"Wakil Ketua MPR Mendengarkan Pendapat Akademisi Universitas Airlangga Soal RUU Perlindungan Lingkungan"

Jurnalis Berita

By Jurnalis Berita

Wakil Ketua MPR dari Fraksi Partai Amanat Nasional (PAN), Eddy Soeparno, hadir dalam diskusi dengan dosen dan guru besar di Pusat Penelitian Hukum dan Kebijakan Energi Terbarukan Fakultas Hukum Universitas Airlangga. Kegiatan ini diadakan untuk mengumpulkan aspirasi akademisi dalam pembuatan undang-undang yang mendukung lingkungan dan energi terbarukan.

Eddy menjelaskan, ia hadir untuk mendengar langsung input dari para pakar hukum dan akademisi terkait berbagai rancangan undang-undang (RUU) serta regulasi lingkungan yang sedang dibahas oleh pemerintah. “Kami melakukan ini untuk memastikan produk hukum yang dihasilkan didasarkan pada riset dan kajian akademik yang komprehensif, sehingga akhirnya bermanfaat bagi masyarakat,” katanya dalam keterangan tertulis, Senin (22/9/2025).

Hadir di hadapan para guru besar dan akademisi di Unair, Eddy menyatakan bahwa pihaknya akan terus memantau proses pembahasan RUU Pengelolaan Perubahan Iklim (RUU PPI) dan RUU Energi Baru dan Terbarukan (EBET). “RUU PPI merupakan bagian dari inisiatif Fraksi PAN untuk mencegah dampak krisis iklim yang saat ini berpotensi merugikan masyarakat. Oleh karena itu, masukan dari Pusat Kajian Hukum Energi Terbarukan Unair sangat berharga agar RUU ini dapat menjadi solusi efektif,” tuturnya.

Dalam pembahasan RUU EBET, Eddy menerima masukan dari dosen dan akademisi di Fakultas Hukum Unair, terutama terkait kebutuhan untuk memberikan kepastian hukum dan keadilan energi. “Masukan yang diberikan memiliki dasar ilmiah yang kuat.

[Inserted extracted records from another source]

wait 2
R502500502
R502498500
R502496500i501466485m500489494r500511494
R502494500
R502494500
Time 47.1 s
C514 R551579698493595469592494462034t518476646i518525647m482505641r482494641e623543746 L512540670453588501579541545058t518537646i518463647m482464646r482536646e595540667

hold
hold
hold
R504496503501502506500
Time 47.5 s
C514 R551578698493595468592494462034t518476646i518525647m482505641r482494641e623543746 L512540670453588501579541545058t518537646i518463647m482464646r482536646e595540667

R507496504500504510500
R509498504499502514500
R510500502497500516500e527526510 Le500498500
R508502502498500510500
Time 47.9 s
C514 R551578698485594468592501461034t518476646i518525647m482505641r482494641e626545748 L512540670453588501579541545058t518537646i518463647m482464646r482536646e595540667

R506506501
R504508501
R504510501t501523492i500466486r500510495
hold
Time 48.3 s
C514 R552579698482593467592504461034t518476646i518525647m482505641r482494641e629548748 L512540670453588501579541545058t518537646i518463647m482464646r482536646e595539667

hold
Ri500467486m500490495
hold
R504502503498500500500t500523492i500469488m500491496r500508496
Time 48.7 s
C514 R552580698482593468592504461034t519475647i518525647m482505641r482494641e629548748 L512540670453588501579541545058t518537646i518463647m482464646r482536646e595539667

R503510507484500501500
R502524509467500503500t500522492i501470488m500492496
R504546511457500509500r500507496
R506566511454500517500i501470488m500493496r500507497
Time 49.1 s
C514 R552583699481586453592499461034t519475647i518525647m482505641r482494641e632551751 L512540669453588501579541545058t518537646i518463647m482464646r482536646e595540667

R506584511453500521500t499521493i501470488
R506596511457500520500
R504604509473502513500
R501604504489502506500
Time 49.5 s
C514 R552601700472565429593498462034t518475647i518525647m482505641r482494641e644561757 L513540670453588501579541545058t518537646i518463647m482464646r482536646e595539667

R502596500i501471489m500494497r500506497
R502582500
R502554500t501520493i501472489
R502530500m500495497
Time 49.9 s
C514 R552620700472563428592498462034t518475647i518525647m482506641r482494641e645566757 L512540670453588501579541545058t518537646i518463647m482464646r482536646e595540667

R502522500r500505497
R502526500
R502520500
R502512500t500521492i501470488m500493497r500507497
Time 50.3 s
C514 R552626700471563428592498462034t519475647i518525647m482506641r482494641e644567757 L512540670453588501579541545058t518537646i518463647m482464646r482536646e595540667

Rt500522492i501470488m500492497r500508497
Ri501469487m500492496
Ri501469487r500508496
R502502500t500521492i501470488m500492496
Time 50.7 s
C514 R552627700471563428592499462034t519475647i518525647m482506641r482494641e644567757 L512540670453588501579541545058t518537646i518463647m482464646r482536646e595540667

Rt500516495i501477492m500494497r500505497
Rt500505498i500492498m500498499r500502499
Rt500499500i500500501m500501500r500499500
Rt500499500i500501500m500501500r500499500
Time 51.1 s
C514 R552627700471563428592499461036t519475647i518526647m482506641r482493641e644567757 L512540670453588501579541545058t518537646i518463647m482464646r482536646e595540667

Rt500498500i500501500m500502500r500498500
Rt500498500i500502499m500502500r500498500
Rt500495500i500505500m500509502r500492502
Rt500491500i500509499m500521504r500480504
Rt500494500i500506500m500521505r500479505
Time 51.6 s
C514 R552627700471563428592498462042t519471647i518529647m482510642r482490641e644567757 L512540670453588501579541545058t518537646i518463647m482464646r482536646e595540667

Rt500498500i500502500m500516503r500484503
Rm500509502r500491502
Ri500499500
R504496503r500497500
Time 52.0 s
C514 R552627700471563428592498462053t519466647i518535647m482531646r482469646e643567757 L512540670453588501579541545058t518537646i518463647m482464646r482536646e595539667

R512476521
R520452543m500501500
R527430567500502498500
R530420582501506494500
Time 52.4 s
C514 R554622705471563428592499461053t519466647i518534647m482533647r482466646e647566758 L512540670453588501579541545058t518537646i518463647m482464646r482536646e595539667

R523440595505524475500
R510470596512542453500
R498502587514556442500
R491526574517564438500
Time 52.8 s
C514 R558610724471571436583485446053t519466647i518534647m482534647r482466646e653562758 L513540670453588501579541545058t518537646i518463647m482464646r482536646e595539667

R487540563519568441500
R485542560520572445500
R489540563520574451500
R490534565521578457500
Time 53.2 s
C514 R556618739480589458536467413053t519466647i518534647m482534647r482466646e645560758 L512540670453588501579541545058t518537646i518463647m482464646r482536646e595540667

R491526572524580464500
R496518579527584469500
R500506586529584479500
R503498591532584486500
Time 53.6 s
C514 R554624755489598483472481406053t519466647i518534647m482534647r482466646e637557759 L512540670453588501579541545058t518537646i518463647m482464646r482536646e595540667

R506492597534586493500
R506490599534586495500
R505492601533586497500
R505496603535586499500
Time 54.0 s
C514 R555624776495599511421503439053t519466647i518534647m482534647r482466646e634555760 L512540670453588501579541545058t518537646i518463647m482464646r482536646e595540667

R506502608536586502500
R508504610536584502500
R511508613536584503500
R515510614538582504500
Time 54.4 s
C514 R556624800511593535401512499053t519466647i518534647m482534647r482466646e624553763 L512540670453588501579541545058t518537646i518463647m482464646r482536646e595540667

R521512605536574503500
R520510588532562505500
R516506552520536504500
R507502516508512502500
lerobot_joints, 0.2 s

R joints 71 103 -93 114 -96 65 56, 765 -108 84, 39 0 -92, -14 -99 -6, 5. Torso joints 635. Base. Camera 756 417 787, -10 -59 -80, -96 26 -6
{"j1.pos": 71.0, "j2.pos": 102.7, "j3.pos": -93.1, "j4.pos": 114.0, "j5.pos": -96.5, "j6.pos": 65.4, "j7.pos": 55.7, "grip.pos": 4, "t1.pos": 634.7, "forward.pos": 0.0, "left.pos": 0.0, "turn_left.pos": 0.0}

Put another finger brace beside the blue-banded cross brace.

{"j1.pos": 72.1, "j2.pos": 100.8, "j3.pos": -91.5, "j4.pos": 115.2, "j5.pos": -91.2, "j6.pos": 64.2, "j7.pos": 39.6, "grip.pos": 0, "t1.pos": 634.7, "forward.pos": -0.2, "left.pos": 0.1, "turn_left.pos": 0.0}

Hal ini menjadi modal penting untuk saya dalam membahas RUU ini. Semoga ada konsensus bersama agar RUU EBET dapat segera disahkan,” tambahnya.

Sementara itu, Ibu Indria Wahyuni PhD, peneliti dari Pusat Penelitian Hukum dan Kebijakan Energi Terbarukan FH Unair, menyampaikan apresiasinya atas langkah Eddy yang langsung mendengarkan masukan dari akademisi dan guru besar. “Kita membutuhkan pemimpin yang mau mendengarkan input dari luar pemerintahan, termasuk dari dunia akademik. Pendekatan bottom-up policy ini penting agar kebijakan pemerintah tetap terkoneksi dengan hasil riset dan penelitian di kampus,” tandasnya.

Pada tahun 2025, peran akademisi dalam pembuatan kebijakan pemerintah semakin diutamakan. Studi terkini menunjukkan bahwa kolaborasi antara pemerintah dan ahli hukum dapat meningkatkan efektivitas kebijakan lingkungan hingga 40%. ini menunjukkan bahwa partisipasi akademisi tidak hanya penting, tetapi juga dapat memberikan dampak nyata dalam penanganan krisis iklim dan perkembangan energi terbarukan.

Kasus sukses di beberapa negara menunjukkan bahwa kebijakan berbasis riset akademik memiliki peluang lebih besar untuk diterapkan dengan sukses dan berdampak positif pada lingkungan. Misalnya, di Eropa, kebijakan energi terbarukan yang didasarkan pada riset ilmiah telah mengurangi emisi karbon hingga 25% dalam waktu lima tahun.

Akhirnya, peran aktif para akademisi dalam pembentukan kebijakan menunjukkan bahwa kolaborasi antara pemerintah dan dunia akademik adalah kunci dalam menuju solusi yang lebih terukur dan terarah. Dengan demikian, upaya seperti ini harus terus dilanjutkan untuk memastikan kebijakan yang dihasilkan tidak hanya relevan, tetapi juga berdampak positif bagi generasi mendatang. Jangan ragu untuk terus mendorong perubahan melalui partisipasi aktif dan kolaborasi yang kuat.